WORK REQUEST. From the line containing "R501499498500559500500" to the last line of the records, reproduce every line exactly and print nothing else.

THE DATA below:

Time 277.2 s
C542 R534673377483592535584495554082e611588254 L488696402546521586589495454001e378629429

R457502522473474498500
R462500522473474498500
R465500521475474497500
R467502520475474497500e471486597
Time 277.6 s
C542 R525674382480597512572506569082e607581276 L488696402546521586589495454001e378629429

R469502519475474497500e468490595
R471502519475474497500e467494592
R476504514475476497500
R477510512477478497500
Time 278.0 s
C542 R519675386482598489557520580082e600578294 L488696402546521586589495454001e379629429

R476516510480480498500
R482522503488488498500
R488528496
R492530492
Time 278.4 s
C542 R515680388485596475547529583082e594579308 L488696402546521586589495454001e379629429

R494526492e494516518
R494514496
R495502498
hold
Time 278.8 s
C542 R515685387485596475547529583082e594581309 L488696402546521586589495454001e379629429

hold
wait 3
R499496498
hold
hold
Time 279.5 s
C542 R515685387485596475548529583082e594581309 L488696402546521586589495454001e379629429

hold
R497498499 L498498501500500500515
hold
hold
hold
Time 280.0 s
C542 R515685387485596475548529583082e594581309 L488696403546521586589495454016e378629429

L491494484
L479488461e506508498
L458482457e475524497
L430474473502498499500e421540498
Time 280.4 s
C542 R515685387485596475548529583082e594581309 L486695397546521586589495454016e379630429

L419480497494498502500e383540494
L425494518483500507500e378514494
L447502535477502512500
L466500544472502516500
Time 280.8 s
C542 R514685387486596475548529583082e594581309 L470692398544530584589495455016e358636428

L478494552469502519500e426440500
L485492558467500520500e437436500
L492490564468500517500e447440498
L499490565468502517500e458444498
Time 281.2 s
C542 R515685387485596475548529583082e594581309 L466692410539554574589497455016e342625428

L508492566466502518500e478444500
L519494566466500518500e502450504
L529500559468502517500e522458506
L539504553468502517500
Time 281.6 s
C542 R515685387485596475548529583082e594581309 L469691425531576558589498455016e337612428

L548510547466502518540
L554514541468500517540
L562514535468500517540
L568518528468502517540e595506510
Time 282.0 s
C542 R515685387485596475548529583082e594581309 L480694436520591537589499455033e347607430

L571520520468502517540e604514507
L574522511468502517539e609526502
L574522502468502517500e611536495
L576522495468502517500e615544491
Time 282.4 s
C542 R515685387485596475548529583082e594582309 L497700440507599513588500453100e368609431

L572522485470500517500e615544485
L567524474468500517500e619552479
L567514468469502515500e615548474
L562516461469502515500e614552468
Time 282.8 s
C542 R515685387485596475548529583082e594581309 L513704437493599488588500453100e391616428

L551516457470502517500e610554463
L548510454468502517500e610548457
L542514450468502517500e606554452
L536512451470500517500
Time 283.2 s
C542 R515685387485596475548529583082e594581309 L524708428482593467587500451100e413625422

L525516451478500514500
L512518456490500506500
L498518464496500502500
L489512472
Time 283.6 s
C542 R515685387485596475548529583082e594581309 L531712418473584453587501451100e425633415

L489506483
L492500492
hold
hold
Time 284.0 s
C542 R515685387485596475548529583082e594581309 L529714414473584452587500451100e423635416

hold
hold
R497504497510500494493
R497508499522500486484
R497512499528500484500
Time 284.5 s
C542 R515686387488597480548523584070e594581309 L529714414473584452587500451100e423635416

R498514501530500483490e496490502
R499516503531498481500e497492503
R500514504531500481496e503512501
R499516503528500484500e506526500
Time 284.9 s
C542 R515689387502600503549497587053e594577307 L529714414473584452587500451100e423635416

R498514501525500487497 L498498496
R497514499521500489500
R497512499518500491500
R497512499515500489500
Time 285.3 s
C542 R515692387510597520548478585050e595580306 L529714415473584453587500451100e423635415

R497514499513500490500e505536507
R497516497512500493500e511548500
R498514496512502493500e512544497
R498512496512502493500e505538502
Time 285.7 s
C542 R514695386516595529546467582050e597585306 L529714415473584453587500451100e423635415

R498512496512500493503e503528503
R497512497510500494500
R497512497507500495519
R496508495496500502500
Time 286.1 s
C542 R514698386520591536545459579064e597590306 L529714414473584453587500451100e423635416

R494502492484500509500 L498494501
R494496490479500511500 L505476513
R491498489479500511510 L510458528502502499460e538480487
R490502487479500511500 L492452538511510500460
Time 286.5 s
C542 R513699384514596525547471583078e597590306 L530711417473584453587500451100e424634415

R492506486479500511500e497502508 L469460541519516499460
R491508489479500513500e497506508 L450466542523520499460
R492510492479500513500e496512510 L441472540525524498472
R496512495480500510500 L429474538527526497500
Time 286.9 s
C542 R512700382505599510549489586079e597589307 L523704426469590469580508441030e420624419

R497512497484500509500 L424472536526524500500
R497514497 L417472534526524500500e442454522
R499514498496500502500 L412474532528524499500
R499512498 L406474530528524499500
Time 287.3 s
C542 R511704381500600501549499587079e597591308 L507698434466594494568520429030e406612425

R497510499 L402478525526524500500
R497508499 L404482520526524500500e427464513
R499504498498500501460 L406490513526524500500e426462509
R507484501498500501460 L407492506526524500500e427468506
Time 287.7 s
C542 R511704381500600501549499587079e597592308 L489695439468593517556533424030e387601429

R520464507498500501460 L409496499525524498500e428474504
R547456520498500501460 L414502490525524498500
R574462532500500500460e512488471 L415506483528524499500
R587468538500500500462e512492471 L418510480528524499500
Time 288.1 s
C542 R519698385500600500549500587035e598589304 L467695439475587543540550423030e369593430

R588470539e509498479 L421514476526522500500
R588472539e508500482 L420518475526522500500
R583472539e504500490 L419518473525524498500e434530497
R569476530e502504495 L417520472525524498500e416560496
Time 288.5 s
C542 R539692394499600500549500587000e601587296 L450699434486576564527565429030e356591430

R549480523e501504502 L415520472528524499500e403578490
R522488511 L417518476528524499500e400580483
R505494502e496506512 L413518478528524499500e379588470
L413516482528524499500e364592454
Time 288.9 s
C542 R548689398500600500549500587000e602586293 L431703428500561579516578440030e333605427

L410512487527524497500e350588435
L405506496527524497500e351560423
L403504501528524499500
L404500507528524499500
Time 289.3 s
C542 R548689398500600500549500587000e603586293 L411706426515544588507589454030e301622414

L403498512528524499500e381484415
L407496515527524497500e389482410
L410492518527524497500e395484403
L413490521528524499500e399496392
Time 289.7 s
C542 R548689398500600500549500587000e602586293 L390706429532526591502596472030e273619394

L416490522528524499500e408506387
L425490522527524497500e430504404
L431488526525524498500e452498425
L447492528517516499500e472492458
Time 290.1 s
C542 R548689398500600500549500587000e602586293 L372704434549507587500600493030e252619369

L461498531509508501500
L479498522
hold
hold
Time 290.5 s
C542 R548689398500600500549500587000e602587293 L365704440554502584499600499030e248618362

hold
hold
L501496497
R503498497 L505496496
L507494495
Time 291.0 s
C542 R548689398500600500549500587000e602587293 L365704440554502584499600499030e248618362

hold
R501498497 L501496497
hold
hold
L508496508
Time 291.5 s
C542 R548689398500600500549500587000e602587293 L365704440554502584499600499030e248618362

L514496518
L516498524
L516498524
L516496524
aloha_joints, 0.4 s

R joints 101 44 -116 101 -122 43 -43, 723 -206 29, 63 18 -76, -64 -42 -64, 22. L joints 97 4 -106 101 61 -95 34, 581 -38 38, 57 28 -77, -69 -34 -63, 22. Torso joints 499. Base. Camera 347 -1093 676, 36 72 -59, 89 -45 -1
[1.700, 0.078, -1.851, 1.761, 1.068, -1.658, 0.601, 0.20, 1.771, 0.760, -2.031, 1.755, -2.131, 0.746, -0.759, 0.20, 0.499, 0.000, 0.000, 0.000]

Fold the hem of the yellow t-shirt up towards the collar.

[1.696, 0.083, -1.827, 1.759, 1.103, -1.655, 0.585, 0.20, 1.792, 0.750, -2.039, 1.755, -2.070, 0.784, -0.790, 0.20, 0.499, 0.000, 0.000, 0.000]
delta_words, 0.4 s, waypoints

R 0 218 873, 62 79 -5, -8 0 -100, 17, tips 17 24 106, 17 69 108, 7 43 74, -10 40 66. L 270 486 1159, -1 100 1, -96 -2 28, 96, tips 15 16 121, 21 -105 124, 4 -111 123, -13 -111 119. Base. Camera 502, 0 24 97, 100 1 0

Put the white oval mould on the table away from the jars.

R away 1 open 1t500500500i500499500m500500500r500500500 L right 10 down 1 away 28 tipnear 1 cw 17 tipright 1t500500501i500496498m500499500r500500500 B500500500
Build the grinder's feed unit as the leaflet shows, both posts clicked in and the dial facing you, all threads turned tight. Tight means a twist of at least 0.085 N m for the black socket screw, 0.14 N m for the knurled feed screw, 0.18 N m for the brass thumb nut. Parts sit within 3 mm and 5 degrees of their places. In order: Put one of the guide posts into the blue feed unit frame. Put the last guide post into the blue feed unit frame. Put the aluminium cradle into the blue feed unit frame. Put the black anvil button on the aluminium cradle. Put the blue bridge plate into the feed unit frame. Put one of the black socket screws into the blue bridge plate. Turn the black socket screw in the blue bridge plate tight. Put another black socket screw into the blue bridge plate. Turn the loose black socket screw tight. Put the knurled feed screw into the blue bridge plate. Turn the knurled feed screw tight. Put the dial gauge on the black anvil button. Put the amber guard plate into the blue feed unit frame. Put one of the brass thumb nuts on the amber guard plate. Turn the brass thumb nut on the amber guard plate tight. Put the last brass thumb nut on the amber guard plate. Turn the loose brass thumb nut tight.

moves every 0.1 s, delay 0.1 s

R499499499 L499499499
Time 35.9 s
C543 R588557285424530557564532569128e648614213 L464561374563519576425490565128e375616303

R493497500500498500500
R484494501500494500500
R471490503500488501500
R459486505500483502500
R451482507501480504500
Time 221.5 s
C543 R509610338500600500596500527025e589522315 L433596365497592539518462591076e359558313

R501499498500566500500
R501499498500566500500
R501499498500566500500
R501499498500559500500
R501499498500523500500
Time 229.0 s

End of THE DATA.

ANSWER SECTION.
R501499498500559500500
R501499498500523500500
Time 229.0 s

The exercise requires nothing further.